From a USA Today article on the Abu Ghraib prison scandal

If we are constantly bombarded with societal influences, do we blame society or ourselves?

The book,  The Lucifer Effectby social psychologist Philip Zimbardo, argues that our choices when responding to the influences around us are what define the difference between good and evil. Zimbardo coins the phrase, “the  banality of heroism”, suggesting that being what he considers to be good requires more than just not participating when faced with a bad situation, it requires actual action against that evil. According to the author, lack of an authority to put limits on power, dehumanization and deindividuation, and other factors all contribute to a situation where individuals allow themselves to succumb to evil.

The book constantly circles back to the same concept, and it’s somewhat terrifying: Ordinary people, like myself or any stranger I see walking down the street, have the potential to act like monsters when placed in the right circumstances. There are not “bad apples” in groups, the group itself is a “bad barrel”.

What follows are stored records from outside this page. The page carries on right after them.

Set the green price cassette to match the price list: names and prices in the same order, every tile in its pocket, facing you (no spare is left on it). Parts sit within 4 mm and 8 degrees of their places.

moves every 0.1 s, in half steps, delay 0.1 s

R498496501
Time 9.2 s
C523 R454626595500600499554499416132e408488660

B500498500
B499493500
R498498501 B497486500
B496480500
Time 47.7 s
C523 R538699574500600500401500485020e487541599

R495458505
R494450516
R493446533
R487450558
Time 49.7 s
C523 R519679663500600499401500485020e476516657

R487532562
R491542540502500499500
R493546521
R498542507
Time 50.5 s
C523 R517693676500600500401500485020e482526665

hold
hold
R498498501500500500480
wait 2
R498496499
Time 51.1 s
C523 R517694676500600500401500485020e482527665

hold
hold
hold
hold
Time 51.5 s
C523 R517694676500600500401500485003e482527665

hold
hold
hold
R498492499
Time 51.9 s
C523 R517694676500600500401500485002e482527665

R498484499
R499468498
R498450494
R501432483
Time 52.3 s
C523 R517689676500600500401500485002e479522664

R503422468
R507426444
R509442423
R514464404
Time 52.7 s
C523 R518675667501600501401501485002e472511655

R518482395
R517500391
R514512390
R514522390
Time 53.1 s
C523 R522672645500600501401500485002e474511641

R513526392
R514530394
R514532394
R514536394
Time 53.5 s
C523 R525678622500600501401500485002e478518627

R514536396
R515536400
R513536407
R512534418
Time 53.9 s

Zimbardo has a point. Societies have been guilty of some horrendous actions. The author makes sure to remind us of that, citing several examples including the Rwandan genocide, the My Lai Massacre, and the Holocaust. However, I was somewhat disappointed in his counter argument, that humans are capable of bravery and goodness even when faced with bad situations. Zimbardo makes it sound as though any act going against “the System” will be one resulting in extreme danger and/or possible death. His attempts to offer some hope in the face of  the bleak disillusionment he provides are only a half measure.

In my opinion, society is not a force that must constantly be fought against. The author’s view seems to coincide somewhat with the conflict theory, considering that he focuses heavily on the issues with domination and abuse. However, I believe that it is not as difficult to resist negative temptation as Zimbardo makes it out to be. Every day, we make conscientious decisions when it comes to right and wrong, and Zimbardo’s book focuses on the more extreme cases when it comes to negative actions, suggesting that everyone can be capable of committing murder or abusing innocents.

Good and evil are not strict definitions, but Zimbardo’s book does make a compelling point. Not everyone is “evil”, but everyone has the capability for evil if they allow negative societal influences to control their decisions.